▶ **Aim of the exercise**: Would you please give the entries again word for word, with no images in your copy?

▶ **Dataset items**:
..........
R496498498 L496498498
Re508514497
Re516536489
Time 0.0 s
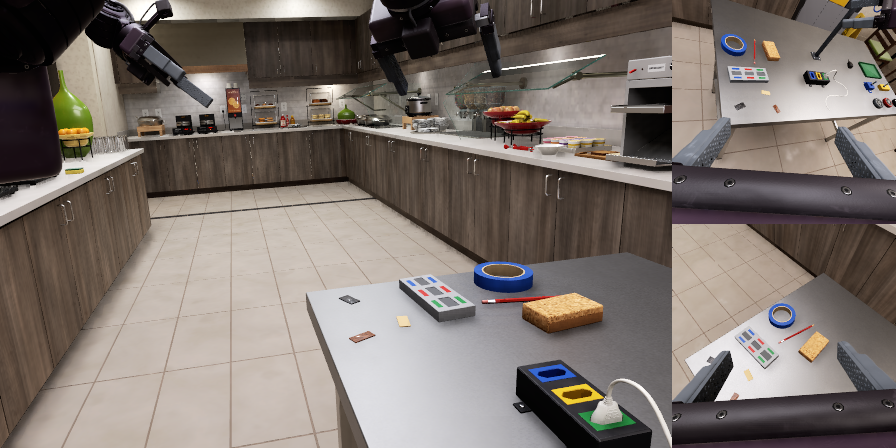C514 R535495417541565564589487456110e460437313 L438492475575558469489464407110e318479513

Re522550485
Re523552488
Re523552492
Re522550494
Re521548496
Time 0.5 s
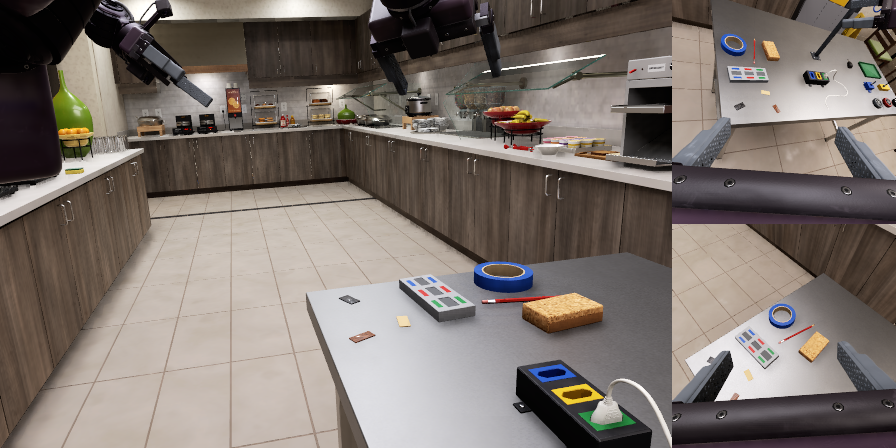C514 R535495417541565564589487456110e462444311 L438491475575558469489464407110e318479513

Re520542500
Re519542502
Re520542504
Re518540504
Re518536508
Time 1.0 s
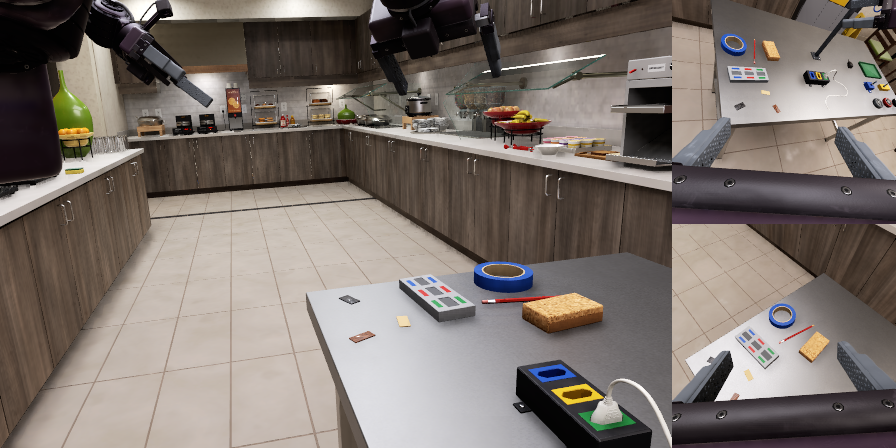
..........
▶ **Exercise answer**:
R496498498 L496498498
Re508514497
Re516536489
Time 0.0 s
C514 R535495417541565564589487456110e460437313 L438492475575558469489464407110e318479513

Re522550485
Re523552488
Re523552492
Re522550494
Re521548496
Time 0.5 s
C514 R535495417541565564589487456110e462444311 L438491475575558469489464407110e318479513

Re520542500
Re519542502
Re520542504
Re518540504
Re518536508
Time 1.0 s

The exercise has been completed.